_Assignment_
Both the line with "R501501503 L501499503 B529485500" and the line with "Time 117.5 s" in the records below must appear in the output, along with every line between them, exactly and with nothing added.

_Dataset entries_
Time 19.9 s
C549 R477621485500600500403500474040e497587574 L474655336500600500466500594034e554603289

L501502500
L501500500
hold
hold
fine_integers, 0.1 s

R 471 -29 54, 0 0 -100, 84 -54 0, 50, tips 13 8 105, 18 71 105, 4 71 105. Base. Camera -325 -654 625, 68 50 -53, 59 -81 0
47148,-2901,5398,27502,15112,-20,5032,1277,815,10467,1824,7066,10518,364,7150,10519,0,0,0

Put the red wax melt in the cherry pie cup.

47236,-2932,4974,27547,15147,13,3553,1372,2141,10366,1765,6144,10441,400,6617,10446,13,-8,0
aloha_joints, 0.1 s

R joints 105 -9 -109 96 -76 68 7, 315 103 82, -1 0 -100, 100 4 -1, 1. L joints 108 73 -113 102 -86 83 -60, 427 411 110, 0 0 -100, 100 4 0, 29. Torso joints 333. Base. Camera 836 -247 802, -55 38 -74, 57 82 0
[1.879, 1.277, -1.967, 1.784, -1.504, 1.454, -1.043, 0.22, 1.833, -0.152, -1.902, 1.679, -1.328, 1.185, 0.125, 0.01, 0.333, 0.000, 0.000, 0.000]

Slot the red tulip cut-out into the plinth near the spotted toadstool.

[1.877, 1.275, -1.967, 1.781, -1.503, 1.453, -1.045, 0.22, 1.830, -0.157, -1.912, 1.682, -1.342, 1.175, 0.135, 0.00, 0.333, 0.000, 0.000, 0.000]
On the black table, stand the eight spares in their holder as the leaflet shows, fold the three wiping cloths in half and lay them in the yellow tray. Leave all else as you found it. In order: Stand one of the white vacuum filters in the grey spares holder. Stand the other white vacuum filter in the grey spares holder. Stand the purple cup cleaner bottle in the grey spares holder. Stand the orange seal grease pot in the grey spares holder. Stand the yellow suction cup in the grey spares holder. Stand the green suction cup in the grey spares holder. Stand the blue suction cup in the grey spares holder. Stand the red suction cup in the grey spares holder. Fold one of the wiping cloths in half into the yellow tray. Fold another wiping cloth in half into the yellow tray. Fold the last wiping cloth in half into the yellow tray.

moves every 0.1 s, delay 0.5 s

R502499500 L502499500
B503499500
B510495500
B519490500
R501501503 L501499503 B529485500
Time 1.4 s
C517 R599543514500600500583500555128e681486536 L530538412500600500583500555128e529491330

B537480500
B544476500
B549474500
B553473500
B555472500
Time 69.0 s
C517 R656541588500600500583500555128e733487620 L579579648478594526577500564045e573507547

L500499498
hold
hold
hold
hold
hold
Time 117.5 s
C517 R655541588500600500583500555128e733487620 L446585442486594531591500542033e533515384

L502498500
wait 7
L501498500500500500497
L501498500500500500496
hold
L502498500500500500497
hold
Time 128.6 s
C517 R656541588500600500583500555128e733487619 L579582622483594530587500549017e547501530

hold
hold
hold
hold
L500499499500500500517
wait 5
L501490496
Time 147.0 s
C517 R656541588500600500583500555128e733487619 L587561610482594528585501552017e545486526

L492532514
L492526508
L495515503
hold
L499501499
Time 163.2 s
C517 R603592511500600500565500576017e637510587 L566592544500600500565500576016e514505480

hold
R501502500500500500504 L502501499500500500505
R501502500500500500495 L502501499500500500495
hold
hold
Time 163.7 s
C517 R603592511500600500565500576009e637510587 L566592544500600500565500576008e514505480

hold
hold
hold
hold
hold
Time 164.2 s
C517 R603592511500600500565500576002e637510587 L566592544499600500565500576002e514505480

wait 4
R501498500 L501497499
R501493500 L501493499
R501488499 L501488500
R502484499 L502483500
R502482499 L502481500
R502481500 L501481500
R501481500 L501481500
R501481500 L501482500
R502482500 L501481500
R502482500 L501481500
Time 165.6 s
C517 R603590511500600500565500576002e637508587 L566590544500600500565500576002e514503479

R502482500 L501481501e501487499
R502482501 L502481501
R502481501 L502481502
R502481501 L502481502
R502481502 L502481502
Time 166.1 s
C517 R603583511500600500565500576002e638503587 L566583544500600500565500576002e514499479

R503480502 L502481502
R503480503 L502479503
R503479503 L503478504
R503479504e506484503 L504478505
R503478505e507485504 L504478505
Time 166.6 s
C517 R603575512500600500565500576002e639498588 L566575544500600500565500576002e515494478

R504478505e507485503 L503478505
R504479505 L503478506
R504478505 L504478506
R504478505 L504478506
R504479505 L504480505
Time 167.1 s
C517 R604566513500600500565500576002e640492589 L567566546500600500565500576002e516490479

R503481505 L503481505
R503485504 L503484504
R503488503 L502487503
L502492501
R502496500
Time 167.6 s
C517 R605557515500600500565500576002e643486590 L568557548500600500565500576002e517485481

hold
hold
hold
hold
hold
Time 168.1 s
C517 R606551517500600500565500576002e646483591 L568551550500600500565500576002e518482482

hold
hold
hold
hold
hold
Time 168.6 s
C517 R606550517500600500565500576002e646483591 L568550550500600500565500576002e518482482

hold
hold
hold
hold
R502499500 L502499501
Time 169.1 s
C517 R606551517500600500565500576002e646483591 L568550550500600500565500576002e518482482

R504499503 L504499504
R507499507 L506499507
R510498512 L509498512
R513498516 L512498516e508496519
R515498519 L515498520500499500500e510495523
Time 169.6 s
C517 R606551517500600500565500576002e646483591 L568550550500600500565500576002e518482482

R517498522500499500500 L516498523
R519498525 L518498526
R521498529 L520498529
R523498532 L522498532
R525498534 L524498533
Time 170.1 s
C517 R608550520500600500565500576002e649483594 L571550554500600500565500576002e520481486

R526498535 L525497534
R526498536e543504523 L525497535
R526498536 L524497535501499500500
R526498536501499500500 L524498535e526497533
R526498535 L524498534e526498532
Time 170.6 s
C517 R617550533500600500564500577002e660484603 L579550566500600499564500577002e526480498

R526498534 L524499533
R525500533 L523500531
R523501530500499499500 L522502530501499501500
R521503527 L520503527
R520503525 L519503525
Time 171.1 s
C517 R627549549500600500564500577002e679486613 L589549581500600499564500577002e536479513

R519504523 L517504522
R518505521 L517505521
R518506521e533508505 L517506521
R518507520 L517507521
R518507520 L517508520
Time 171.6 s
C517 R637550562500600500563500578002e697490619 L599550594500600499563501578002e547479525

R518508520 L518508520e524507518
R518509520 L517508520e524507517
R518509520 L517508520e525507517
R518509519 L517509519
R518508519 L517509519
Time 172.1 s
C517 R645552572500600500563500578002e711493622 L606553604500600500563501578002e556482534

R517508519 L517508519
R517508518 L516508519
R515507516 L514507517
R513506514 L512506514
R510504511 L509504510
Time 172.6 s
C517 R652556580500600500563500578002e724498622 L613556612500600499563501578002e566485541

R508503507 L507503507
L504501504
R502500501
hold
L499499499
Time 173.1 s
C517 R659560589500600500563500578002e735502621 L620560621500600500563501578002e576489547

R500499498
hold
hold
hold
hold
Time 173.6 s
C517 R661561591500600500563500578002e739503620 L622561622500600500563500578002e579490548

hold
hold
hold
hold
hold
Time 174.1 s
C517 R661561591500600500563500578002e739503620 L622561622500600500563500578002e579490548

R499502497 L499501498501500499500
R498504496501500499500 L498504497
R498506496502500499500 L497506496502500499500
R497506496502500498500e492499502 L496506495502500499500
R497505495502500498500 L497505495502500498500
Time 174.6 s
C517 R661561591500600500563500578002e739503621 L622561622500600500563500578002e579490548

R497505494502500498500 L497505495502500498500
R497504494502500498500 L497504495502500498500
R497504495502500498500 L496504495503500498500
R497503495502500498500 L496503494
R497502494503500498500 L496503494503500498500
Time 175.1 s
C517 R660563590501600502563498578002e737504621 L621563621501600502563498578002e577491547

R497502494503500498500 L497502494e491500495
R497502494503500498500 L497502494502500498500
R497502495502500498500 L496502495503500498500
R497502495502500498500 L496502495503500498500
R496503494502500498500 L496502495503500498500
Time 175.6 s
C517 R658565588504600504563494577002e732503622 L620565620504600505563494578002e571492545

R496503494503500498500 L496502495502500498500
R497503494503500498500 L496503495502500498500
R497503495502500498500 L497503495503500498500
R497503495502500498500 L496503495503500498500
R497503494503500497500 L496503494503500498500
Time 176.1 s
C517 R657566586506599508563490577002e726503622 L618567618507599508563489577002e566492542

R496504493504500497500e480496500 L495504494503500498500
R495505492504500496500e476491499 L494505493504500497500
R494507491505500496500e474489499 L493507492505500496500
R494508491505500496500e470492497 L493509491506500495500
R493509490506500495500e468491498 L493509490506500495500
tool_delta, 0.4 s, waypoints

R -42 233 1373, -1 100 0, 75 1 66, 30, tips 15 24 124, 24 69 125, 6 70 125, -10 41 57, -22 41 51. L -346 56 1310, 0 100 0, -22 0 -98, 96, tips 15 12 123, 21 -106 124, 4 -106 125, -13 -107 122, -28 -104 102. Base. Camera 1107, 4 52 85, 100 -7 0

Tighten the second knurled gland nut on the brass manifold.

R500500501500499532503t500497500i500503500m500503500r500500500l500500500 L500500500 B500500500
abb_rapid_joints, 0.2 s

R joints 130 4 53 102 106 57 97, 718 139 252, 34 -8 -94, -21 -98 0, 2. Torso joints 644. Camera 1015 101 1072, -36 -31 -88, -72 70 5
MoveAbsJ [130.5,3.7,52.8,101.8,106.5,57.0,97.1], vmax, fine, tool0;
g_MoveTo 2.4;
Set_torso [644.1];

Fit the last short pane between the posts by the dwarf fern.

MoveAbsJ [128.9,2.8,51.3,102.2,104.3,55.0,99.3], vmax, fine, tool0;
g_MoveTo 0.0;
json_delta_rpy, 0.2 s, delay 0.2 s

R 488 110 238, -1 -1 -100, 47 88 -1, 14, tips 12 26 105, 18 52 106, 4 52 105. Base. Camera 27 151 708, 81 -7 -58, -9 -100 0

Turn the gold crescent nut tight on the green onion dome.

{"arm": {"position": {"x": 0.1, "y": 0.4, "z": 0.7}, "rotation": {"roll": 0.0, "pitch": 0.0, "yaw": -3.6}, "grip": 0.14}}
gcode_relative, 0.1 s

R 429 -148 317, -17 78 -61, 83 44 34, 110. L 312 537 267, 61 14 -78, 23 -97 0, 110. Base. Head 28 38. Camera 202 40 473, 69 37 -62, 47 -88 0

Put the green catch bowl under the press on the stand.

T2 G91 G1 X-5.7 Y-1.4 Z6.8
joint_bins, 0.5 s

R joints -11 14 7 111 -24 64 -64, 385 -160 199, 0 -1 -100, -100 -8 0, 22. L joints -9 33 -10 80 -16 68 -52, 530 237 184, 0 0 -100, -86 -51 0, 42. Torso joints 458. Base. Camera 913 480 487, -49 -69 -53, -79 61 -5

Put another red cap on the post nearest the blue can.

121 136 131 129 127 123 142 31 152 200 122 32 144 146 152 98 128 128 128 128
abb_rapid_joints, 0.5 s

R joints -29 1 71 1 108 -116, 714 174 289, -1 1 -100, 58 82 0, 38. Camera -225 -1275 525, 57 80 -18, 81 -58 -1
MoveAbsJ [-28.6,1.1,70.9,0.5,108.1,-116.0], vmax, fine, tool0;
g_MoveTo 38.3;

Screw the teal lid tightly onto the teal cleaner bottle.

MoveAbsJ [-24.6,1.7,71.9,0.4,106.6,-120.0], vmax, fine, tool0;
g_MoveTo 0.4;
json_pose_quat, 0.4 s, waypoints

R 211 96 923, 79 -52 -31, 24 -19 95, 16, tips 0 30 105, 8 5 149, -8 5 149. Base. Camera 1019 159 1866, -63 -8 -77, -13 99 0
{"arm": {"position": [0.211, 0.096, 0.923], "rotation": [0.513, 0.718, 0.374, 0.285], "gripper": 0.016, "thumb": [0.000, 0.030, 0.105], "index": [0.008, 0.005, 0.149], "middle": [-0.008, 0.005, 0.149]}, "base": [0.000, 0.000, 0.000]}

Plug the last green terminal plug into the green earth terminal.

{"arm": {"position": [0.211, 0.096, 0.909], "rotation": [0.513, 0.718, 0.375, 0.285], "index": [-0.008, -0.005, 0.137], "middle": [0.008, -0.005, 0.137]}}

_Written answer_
R501501503 L501499503 B529485500
Time 1.4 s
C517 R599543514500600500583500555128e681486536 L530538412500600500583500555128e529491330

B537480500
B544476500
B549474500
B553473500
B555472500
Time 69.0 s
C517 R656541588500600500583500555128e733487620 L579579648478594526577500564045e573507547

L500499498
hold
hold
hold
hold
hold
Time 117.5 s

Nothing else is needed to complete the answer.